In Bangladesh, people need to prove their ages in all kinds of places – for getting government jobs, admitting children to schools, courtroom sessions, and so on.
Thanks to a section of grassroots level public representatives and public servants and virtually zero monitoring by the government, one can easily “customise” the official birth certificate according to their needs.
Recently, in Rajbari district, a 22-year-old accused in a case secured freedom by proving before a local court that he was not an adult.
According to the website of the Local Government Department, there are five authorities for awarding birth certificates – union parishads (UP), municipal corporations, city corporations, cantonment boards and the embassies.
These authorities award the birth certificates mainly on the basis of recommendations and approvals from local public representatives such as UP chairmen, ward councillors and so on.
In Jessore, the UP chairman of Sharsha union recently helped in a child marriage by issuing false certificates that proved that two minor boy and girl were adults.
Apart from these serious issues, parents and guardians often tend to “customise” the birth dates of school going children.
The education policy states that the minimum age for getting admission in a school is six and sitting in the SSC examination is 15.
According to the public service recruitment policy, the maximum age for application eligibility is 31 years.
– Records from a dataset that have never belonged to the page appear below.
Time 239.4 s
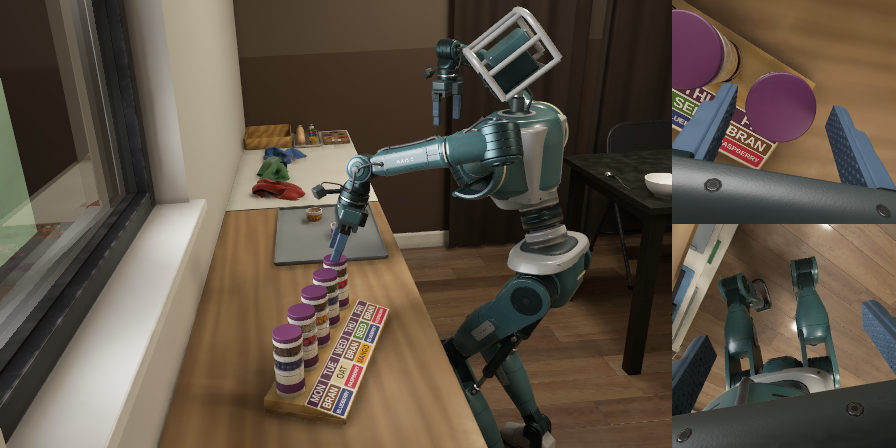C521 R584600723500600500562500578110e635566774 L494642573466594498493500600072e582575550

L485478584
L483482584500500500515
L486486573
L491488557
Even many private banks nowadays have their own minimum age for recruitment.
These have prompted many guardians and parents to want their ward to sit in exams at the minimum possible age, so that they can get more time to apply for jobs.
Some guardians get actual birth certificates with false dates by pursuing recommendation out of public representatives, some of whom do it for money and others to show that they have the power.
Sources at government offices said the trend spiked after the lottery system was introduced for admission in schools and a rule was made that the younger child would be chosen if there were two candidates against one available seat.
The same rule for choosing the younger candidate was introduced for admission in the colleges as well.
AKM Saiful Islam Chowdhury, project director of the Birth and Death Registration Project of the government, told the Dhaka Tribune that they had been facing a huge rush during February-May every year because that was the time for registration for the primary terminal examinations.
He also said sometimes parents and even school authorities applied for re-registration saying a child’s birth certificated needed to be changed on “humanitarian grounds.”
Earlier this week, the parents and teachers of at least one hundred fifth grade students of a primary school in Bhairab of Kishoreganj found out that the kids would not be able to sit for the primary terminal examination because all of them were nine years old on papers; for sitting in the exam, a child must be at least 11 years old.
Some of them have sought fresh birth certificates from the local issuing authority citing “humanitarian grounds.”
Saiful said he was annoyed that some opportunists had been misusing the birth registration system and violating law.
“After proper investigation, we will take strong steps to rectify the loopholes,” he said.